The younger Courtwell has better luck in courting Lady Huntlove's Sister – though at first she mocks and ridicules him, and he responds in kind. Paradoxically, the Sister is provoked by Courtwell's subsequent coolness; the two end up married. Dorothy sends a false letter to Sir Richard, indicating that she, Dorothy, is a runaway, and the daughter of a rich knight. Captain Underwit marries her in the belief that she's a good catch...and later finds out the truth.

A supply of more blatant comedy is provided by Engine, who has to feign lunacy to escape the consequences of his previous financial manipulations and swindles.

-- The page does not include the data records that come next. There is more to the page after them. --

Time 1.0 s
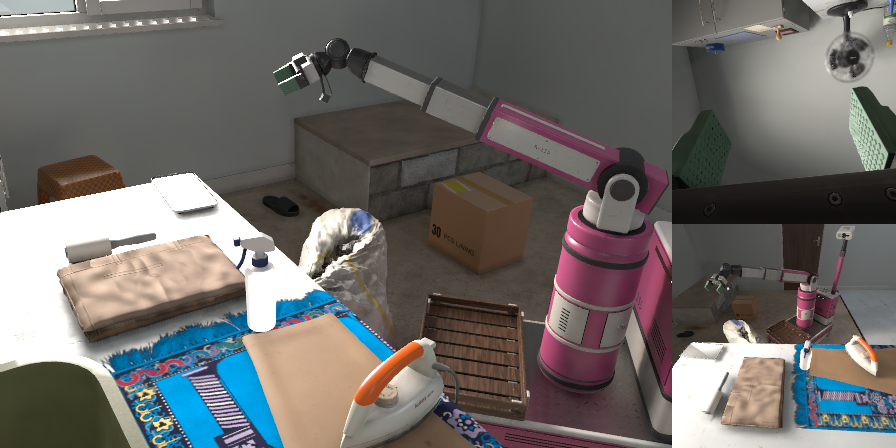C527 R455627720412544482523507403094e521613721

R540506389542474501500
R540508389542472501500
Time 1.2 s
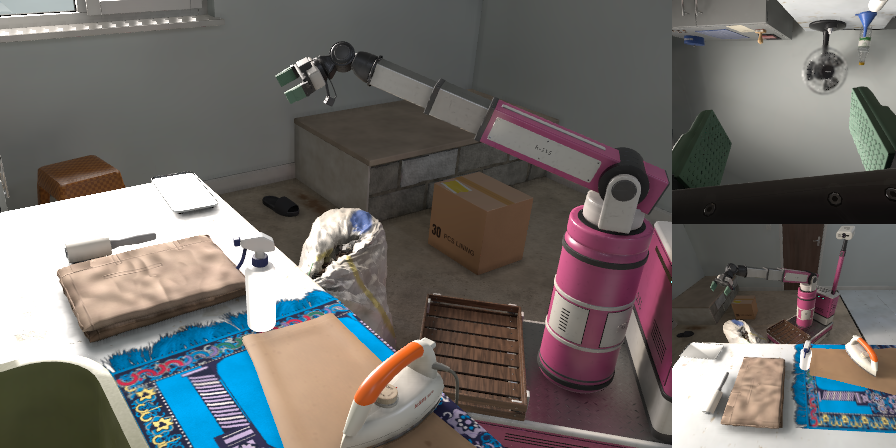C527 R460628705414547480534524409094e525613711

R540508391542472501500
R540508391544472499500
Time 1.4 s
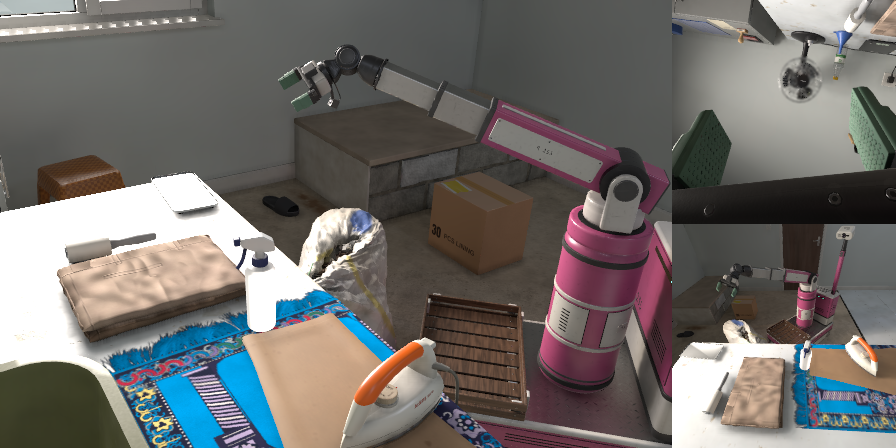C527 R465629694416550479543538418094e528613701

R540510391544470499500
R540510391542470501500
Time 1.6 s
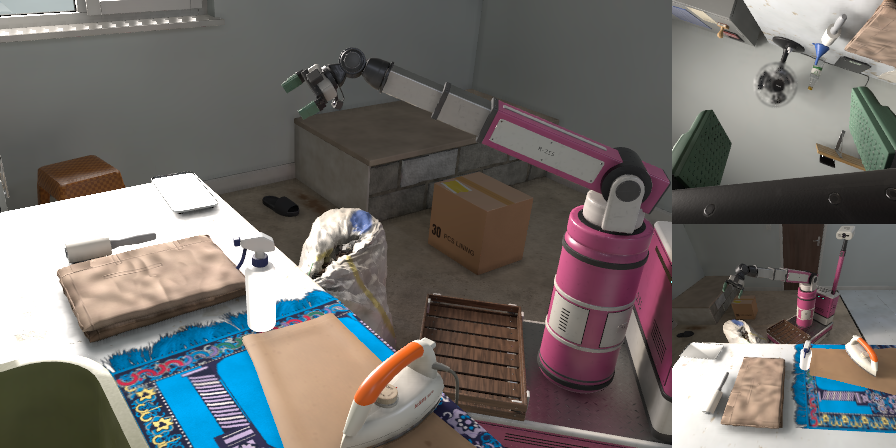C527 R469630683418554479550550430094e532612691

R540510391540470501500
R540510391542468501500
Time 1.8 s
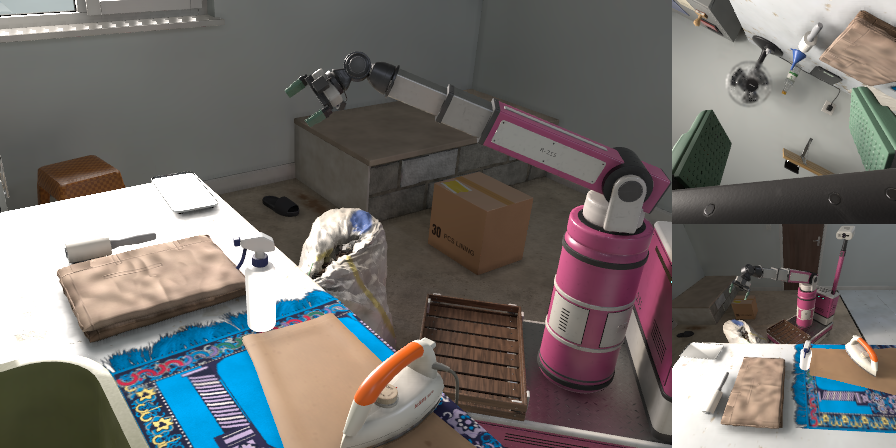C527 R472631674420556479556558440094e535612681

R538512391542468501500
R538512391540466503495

In addition to a wide range of commonalities with Shirley's plays, The Country Captain shows debts to the drama of Ben Jonson. This is unsurprising, since Newcastle was a patron and friend of Jonson, and on the basis of his plays is often included in the so-called Sons of Ben, the group of self-styled imitators of the master.

==Sources==
- Davis, Joe Lee. The Sons of Ben: Jonsonian Comedy in Caroline England. Detroit, Wayne State University Press, 1967.
- Forsythe, Robert Stanley. The Relations of Shirley's Plays to the Elizabethan Drama. New York, Columbia University Press, 1914.
- Logan, Terence P., and Denzell S. Smith, eds. The Later Jacobean and Caroline Dramatists, Lincoln, NE, University of Nebraska Press, 1978;
- Nason, Arthur Huntington. James Shirley, Dramatist: A Biographical and Critical Study. New York, 1915; reprinted New York, Benjamin Blom, 1967.
- Perry, Henry Ten Eyck. The First Duchess of Newcastle and Her Husband as Figures in Literary History. Boston, Ginn and Co., 1918.